To achieve this, The vpn modifies the routing table with the following commands:
# after packets were encoded with the vpn protocol, re-send them through
# the physical interface
/sbin/route add -host <tunnel_gateway_address_in_physical_subnet> <default_gateway> -ifp en0 > /dev/null 2>&1
# remove the default rule for en0 and replace it with scoped rule
/sbin/route delete default <default_gateway> -ifp en0 > /dev/null 2>&1
/sbin/route add default <default_gateway> -ifscope en0 > /dev/null 2>&1
# create new rule for the virtual interface that will catch all packets
# for the vpn
/sbin/route add default <tunnel_gateway_address_in_tunnel_subnet> -ifp utunX > /dev/null 2>&1
This works in most cases.
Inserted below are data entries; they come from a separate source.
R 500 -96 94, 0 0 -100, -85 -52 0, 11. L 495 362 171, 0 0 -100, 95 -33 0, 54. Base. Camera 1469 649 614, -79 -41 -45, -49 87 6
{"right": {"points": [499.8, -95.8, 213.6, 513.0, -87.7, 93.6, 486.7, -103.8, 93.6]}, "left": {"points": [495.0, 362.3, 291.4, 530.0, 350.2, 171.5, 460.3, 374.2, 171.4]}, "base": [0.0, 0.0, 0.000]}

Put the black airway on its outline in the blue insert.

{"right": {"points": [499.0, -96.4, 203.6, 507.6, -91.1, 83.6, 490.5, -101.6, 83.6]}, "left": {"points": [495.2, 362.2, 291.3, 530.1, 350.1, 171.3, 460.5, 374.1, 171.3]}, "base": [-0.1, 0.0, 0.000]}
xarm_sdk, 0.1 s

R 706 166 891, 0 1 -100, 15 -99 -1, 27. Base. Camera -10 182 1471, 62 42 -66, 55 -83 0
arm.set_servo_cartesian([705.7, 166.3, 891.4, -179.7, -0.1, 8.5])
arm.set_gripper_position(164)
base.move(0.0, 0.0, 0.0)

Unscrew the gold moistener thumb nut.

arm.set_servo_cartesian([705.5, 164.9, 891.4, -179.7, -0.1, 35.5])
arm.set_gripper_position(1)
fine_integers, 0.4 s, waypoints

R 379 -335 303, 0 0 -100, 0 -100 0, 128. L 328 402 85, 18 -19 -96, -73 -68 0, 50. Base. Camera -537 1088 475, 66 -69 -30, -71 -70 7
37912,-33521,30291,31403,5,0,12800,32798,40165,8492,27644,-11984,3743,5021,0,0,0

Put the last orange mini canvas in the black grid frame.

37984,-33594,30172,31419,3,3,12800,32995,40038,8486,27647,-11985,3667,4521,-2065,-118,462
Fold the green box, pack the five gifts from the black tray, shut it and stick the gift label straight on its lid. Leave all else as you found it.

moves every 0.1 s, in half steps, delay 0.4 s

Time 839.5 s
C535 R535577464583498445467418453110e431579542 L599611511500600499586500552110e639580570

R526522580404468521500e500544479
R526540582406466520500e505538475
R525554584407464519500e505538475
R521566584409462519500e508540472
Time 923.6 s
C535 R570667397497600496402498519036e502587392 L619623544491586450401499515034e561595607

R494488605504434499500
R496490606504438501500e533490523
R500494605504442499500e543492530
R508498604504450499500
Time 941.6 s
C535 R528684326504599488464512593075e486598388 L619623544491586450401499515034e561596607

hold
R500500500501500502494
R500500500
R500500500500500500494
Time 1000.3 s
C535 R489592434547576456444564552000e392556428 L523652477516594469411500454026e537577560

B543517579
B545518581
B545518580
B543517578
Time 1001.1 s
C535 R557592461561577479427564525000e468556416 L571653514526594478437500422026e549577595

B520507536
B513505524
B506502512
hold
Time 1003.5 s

However, there are scenarios where the VPN process may crash, stop responding, or another VPN product may alter the routing table. When that happens, packets may no longer go out through the correct interface.
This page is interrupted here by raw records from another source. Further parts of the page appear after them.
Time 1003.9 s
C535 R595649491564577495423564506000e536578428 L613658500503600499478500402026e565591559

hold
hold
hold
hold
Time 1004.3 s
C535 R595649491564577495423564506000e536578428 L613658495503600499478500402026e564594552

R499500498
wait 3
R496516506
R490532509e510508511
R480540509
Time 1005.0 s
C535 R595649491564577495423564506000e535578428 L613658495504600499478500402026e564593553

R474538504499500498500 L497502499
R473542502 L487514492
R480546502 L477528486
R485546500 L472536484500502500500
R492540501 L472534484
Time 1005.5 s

Question: Is there a way to reliably reconstruct the routing table from scratch in such scenarios? Ideally, I would like to rebuild the baseline rules for the physical interface (e.g., en0) and then reapply the VPN-specific rules on top. Are there APIs, system utilities, or best practices in macOS for restoring the original routing configuration before reapplying custom VPN routes?
Thanks
I have a VPN product for macOS.
It sounds like your VPN product isn’t based on the Network Extension (NE) provider architecture. Is that right?
If so, there’s not much I can do to help you out here. On macOS the routing table is ‘owned’ by system infrastructure. You can’t safely modify it behind the system’s back. If you do, you’ll run into all sorts of weird problems.
This has been true since the dawn of Mac OS X but, historically, you had to bend the rules to create a VPN product. That’s not been the case since we introduced support for NE providers back in macOS 10.11. At that point DTS stopped supported such shenanigans; we now only support VPN products based on the NE provider architecture.
This year at WWDC the NE team went out of their way to clarify their position on this. See WWDC 2025 Session 234 Filter and tunnel network traffic with NetworkExtension, starting at 7:26.
Oh, and if you are using an NE provider and NE is failing to restore the routine table properly, please do let me know. That should just happen automatically.